I believe putin's proactive approach in ukraine plus syria and the alliance with china plus next phase of econ crisisand electoral phase in west is regeneration phase in generational cycle. USA loses hegemony via USD as trade and reserve currency and has to live within its means and borders. Putin, with shia, china, ex soviet states, india, south american countries who are all paranoid of long standing eurocolonialiasm and american neoimperialism will work loosely together to defeat nato/cia/ngo strategy of global control of trade, finance, media. We see chinese CHP coming into place to replace SWIFT, Russian weapons and strategy more effective than USA. Most important is the respect for other countries and long term chess like strategy of Putin which is missing in US, western capitals . We live from case to case, moment to moment. If you were to come clean on ukraine, you would dissect the first orange revolution and the maidan as a set up from NED/soros/PNAC to put nato on russian borders.However people only allow themselves to accept in their brains what does not disturb its working. Russia is evil, period, so it must be responsible for all that happened in ukraine. There are enough books on the subject uncovering the neonazi galician plot to genocide russian ethnics, led, unfortunately, by mainly jewish politicians and oligarchic warlords like yats, kolomoiski and our mrs. Nudelmann with her PNAC husband. Blame Putin all you like. He accepts Islam in Russia az long as it is conservative, not radical, accepts judaism, loves german culture, is a very religious person.
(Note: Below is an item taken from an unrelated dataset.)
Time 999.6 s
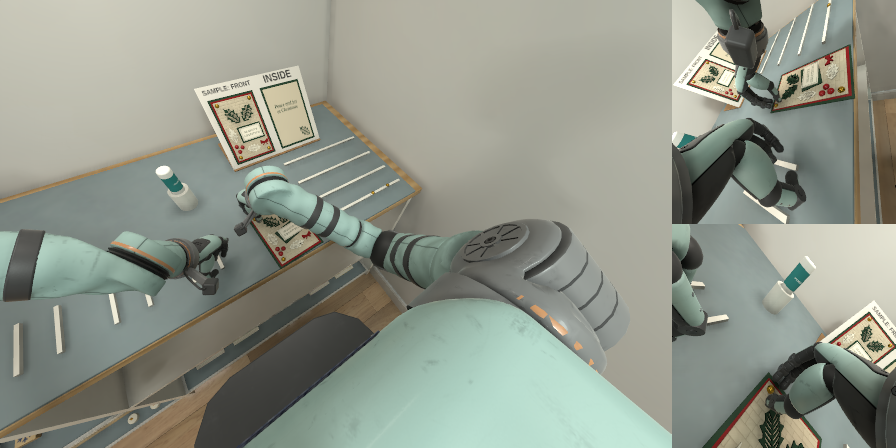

The USA govt. is driven by madmen with agendas to destabilize and conquer eurasia, to weaken every possible regional power like china, EU, Iran, Russia. This is the opposite of the stated postwar aim of global stability and growth. Russia, China, India, Latins want to follow this policy but to acheive this must destroy USD and military dominance,. The next ten years will decide.

Unknown said...

Mdeleine Albright: "What's the point of having this superb military that you're always talking about if we can't use it?" Bosnia, and the Clinton administration, were indeed the genesis of what has been a disastrous US foreign policy, one where use of the military as an arm of diplomacy has been of first resort, not last. We now wallow in the odorous result.